But is this desirable? Our Aircraft.takeoff() method simply prints a message. In a real-world application calling this method could be a disaster. We can remedy this situation by not providing a default takeoff method in the Aircraft class. But now the compiler won't compile
members[i].takeoff()
The problem is that there's no guarantee that every aircraft will have a takeoff() method.
The correct remedy is to provide the Aircraft class with an abstract takeoff() method. Abstract methods have no bodies:
abstract class Aircraft {
public abstract void takeoff();
// etc.
}
Of course we can no longer instantiate the Aircraft class:
Aircraft a = new Aircraft(); // ERROR!
a.takeoff(); // because what happens here?
Now the compiler requires subclasses to implement a takeoff() method. If the implementer of Saucer forgets to provide a takeoff() method, then Saucer also becomes an abstract class, and attempting to instantiate the saucer class is a compile-time error:
united.add(new Saucer()); // COMPILER ERROR!
Abstract Classes in C++
class Aircraft
{
public:
Aircraft(double a = 0.0, double s =
0.0)
{
altitude = a;
speed = s;
}
virtual ~Aircraft() {}
double getSpeed() const { return speed;
}
double getAltitude() const { return
altitude; }
void setSpeed(double s) { speed = s; }
void setAltitude(double a) { altitude =
a; }
// these functions must be defined by
derived classes:
virtual void takeoff() = 0;
virtual void fly() = 0;
virtual void land() = 0;
protected:
double altitude, speed;
};
Abstract Classes in UML
Names of abstract classes and virtual functions are italicized in UML:
Interfaces
When it is time to upgrade or replace a chip in a computer, the old chip is simply popped out of the motherboard, and the new chip is plugged in. It doesn't matter if the new chip and old chip have the same manufacturer or the same internal circuitry, as long as they both "look" the same to the motherboard and the other chips in the computer. The same is true for car, television, and sewing machine components. Open architecture systems and "Pluggable" components allow customers to shop around for cheap, third-party generic components, or expensive, third-party high-performance components.
An interface is a collection of operator specifications. An operator specification may include a name, return type, parameter list, exception list, pre-conditions, and post-conditions. A class implements an interface if it implements the specified operators. A software component is an object that is known to its clients only through the interfaces it implements. Often, the client of a component is called a container. If software components are analogous to pluggable computer chips, then containers are analogous to the motherboards that contain and connect these chips. For example, an electronic commerce server might be designed as a container that contains and connects pluggable inventory, billing, and shipping components. A control panel might be implemented as a container that contains and connects pluggable calculator, calendar, and address book components.
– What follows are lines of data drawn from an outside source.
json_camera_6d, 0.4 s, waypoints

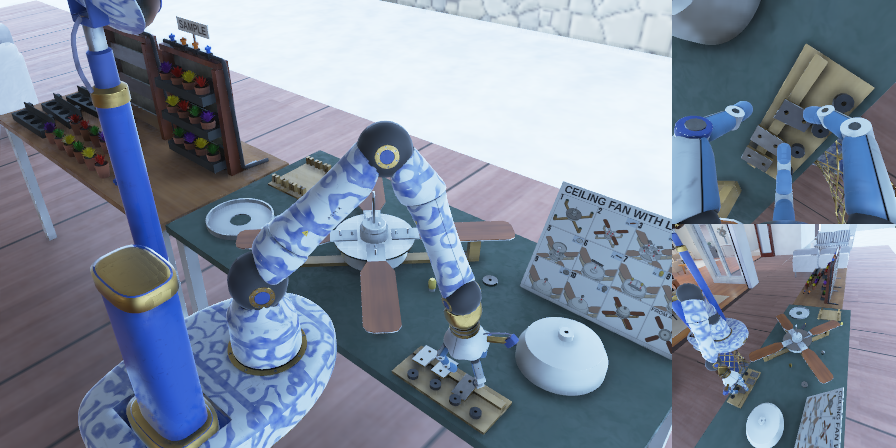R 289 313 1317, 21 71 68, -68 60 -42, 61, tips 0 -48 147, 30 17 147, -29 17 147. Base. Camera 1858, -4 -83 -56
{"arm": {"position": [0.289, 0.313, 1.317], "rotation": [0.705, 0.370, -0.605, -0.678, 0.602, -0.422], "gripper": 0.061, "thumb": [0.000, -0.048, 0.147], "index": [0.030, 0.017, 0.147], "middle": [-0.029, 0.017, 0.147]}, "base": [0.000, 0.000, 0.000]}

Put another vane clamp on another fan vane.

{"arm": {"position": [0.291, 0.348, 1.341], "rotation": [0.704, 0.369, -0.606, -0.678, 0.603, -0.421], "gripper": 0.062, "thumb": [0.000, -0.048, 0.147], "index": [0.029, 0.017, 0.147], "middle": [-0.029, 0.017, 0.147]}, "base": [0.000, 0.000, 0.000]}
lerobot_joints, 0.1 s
Java Beans and ActiveX controls are familiar examples of software components.
Interfaces and Components in UML
Modelers can represent interfaces in UML class diagrams using class icons stereotyped as interfaces. The relationship between an interface and a class that realizes or implements it is indicated by a dashed generalization arrow:
Notice that the container doesn't know the type of components it uses. It only knows that its components realize or implement the IComponent interface.
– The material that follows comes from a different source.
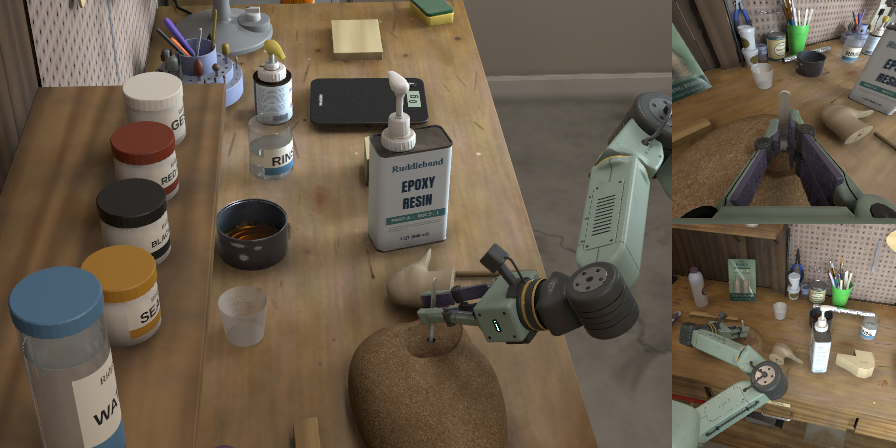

For example, imagine that a pilot flies an aircraft by remote control from inside of a windowless hangar. The pilot holds a controller with three controls labeled: TAKEOFF, FLY, and LAND, but he has no idea what type of aircraft the controller controls. It could be an airplane, a blimp, a helicopter, perhaps it's a space ship. Although this scenario may sound implausible, the pilot's situation is analogous to the situation any container faces: it controls components blindly through interfaces, without knowing the types of the components. Here is the corresponding class diagram:
Notice that all three realizations of the Aircraft interface support additional operations: airplanes can bank, helicopters can hover, and blimps can deflate. However, the pilot doesn't get to call these functions. The pilot only knows about the operations that are specifically declared in the Aircraft interface.
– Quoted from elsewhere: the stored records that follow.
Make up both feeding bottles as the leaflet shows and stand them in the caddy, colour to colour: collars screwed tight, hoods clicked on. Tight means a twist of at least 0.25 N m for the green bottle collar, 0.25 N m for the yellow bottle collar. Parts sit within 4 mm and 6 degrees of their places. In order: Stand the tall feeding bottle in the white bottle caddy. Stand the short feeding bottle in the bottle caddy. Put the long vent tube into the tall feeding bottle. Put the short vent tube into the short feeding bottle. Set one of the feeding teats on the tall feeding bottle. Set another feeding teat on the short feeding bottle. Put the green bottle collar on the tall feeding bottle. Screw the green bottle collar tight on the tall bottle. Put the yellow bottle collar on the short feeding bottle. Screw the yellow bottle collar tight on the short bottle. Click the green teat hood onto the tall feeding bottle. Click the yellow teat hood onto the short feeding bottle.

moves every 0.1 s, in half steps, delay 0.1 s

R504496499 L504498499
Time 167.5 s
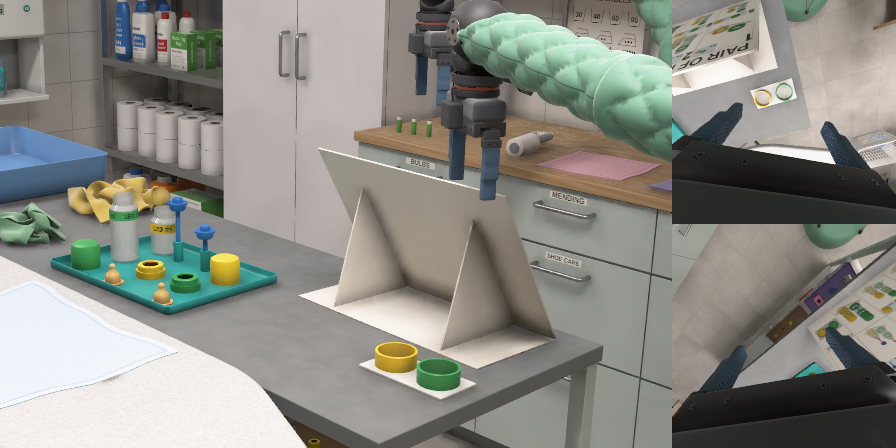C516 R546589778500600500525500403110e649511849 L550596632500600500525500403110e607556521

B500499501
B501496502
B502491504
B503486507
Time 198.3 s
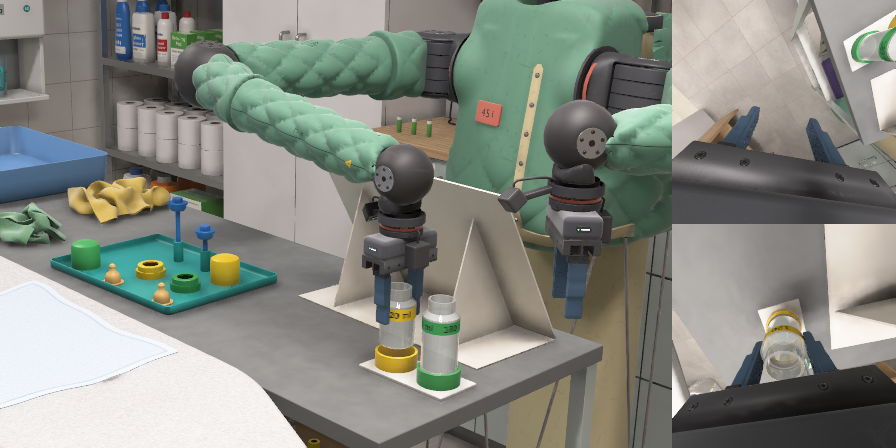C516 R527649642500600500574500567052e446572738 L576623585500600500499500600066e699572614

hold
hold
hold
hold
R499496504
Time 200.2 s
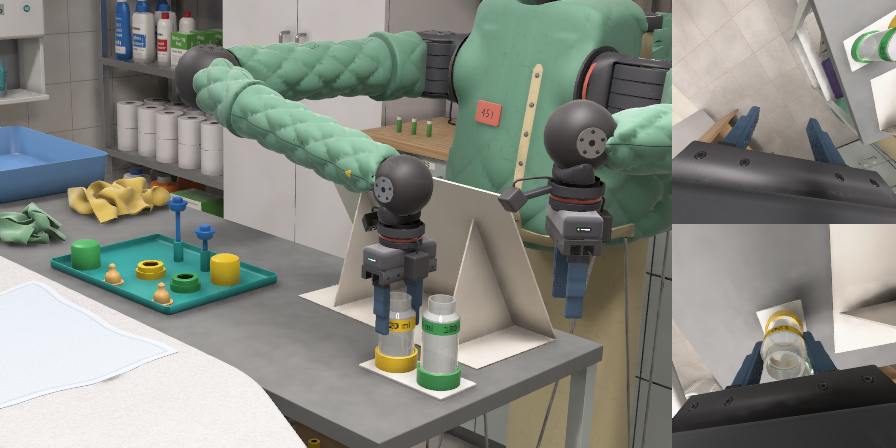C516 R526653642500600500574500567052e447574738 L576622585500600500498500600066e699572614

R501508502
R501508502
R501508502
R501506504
We can create new interfaces from existing interfaces using generalization. For example, the Airliner interface specializes the Aircraft and (Passenger) Carrier interfaces. The PassengerPlane class implements the Airliner interface, which means that it must implement the operations specified in the Aircraft and Carrier interfaces as well. Fortunately, it inherits implementations of the Aircraft interface from its Airplane super-class:
An interface is closely related to the idea of an abstract data type (ADT). In addition to the operator prototypes, an ADT might also specify the pre- and post-conditions of these operators. For example, the pre-condition for the Aircraft interface's takeoff() operator might be that the aircraft's altitude and airspeed are zero, and the post-condition might be that the aircraft's altitude and airspeed are greater than zero.
Interfaces and Components in Java
Java allows programmers to explicitly declare interfaces:
interface Aircraft {
public void takeoff();
public void fly();
public void land();
}
Notice that the interface declaration lacks private and protected members. There are no attributes, and no implementation information is provided.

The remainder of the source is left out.